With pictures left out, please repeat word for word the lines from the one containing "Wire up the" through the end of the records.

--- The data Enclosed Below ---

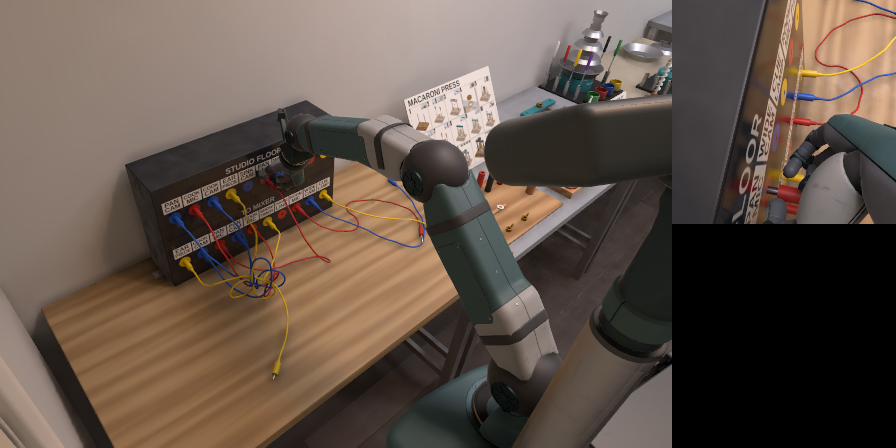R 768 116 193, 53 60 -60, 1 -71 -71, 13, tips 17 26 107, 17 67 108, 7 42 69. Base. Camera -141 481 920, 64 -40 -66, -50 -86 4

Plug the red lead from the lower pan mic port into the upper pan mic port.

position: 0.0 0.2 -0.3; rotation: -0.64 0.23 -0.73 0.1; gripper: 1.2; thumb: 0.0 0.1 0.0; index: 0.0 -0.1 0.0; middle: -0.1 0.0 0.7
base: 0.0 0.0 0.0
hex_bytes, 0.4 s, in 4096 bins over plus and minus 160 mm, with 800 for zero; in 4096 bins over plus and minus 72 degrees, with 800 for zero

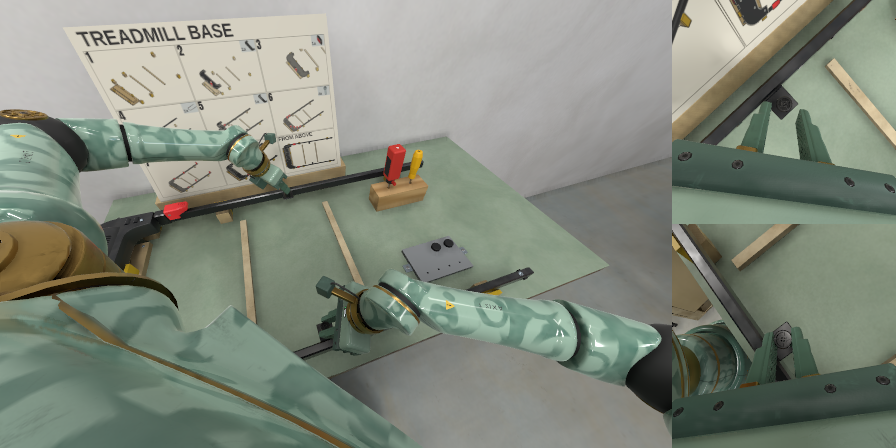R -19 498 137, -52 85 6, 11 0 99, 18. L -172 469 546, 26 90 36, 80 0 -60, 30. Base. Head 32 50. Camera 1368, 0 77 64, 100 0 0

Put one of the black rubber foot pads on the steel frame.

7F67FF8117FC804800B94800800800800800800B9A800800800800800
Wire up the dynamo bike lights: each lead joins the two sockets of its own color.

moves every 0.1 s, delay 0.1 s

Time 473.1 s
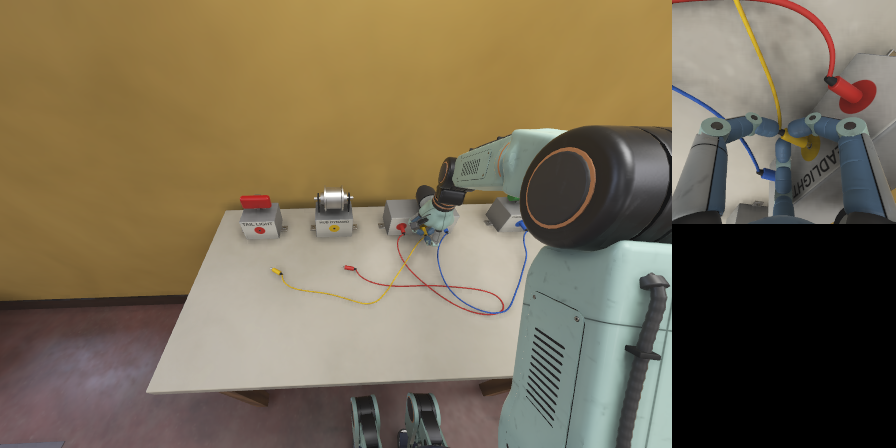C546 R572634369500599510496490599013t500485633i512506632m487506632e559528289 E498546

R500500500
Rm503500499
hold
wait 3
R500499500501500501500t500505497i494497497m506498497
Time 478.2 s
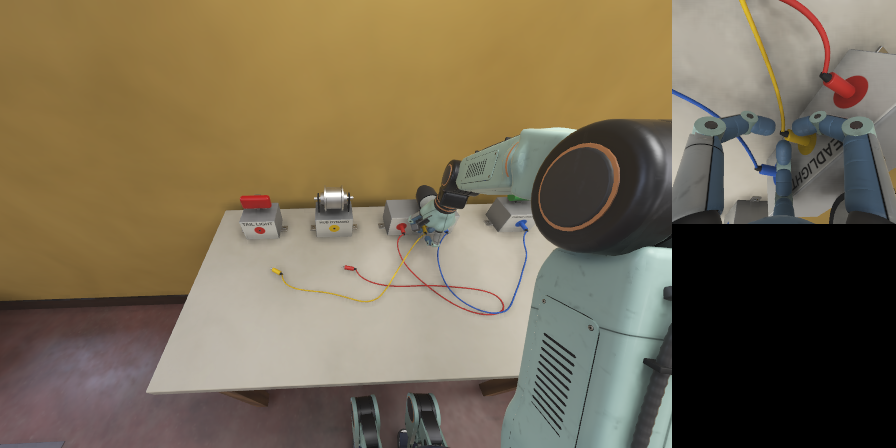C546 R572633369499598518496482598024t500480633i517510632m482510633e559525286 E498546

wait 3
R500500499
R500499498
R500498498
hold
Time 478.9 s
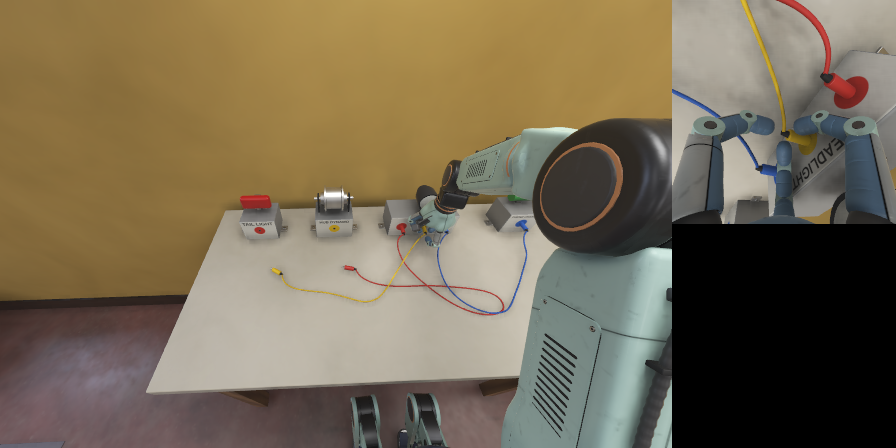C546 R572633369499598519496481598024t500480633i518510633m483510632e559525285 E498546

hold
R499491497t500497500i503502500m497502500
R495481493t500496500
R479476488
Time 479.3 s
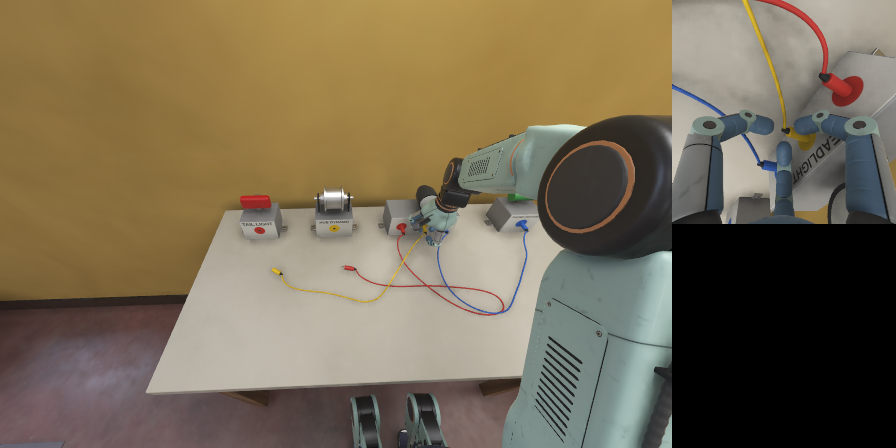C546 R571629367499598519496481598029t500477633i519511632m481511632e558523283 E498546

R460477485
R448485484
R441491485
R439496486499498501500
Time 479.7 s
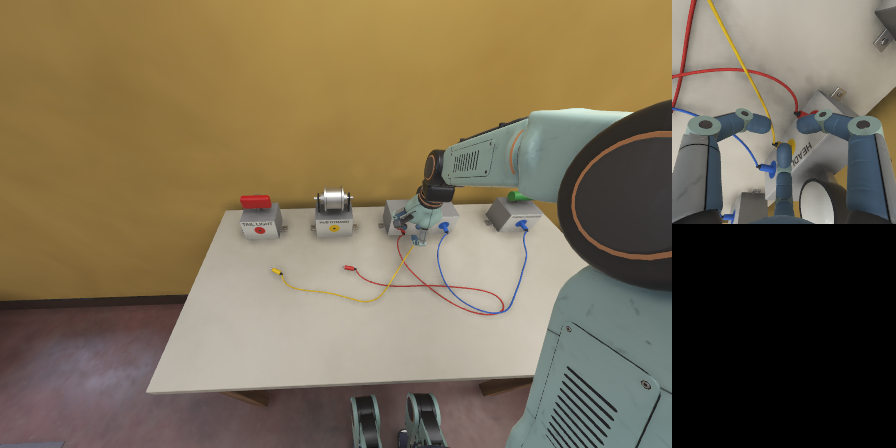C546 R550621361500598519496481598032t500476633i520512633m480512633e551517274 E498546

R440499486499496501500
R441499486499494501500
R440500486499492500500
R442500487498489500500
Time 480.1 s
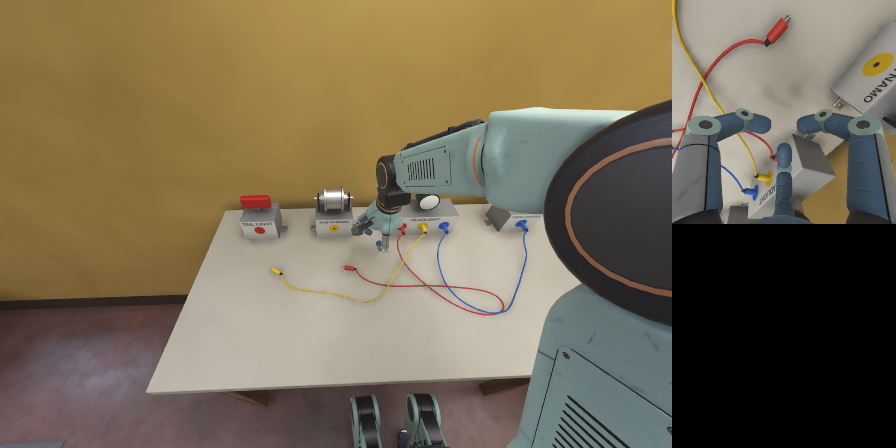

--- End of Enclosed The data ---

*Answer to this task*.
Wire up the dynamo bike lights: each lead joins the two sockets of its own color.

moves every 0.1 s, delay 0.1 s

Time 473.1 s
C546 R572634369500599510496490599013t500485633i512506632m487506632e559528289 E498546

R500500500
Rm503500499
hold
wait 3
R500499500501500501500t500505497i494497497m506498497
Time 478.2 s
C546 R572633369499598518496482598024t500480633i517510632m482510633e559525286 E498546

wait 3
R500500499
R500499498
R500498498
hold
Time 478.9 s
C546 R572633369499598519496481598024t500480633i518510633m483510632e559525285 E498546

hold
R499491497t500497500i503502500m497502500
R495481493t500496500
R479476488
Time 479.3 s
C546 R571629367499598519496481598029t500477633i519511632m481511632e558523283 E498546

R460477485
R448485484
R441491485
R439496486499498501500
Time 479.7 s
C546 R550621361500598519496481598032t500476633i520512633m480512633e551517274 E498546

R440499486499496501500
R441499486499494501500
R440500486499492500500
R442500487498489500500
Time 480.1 s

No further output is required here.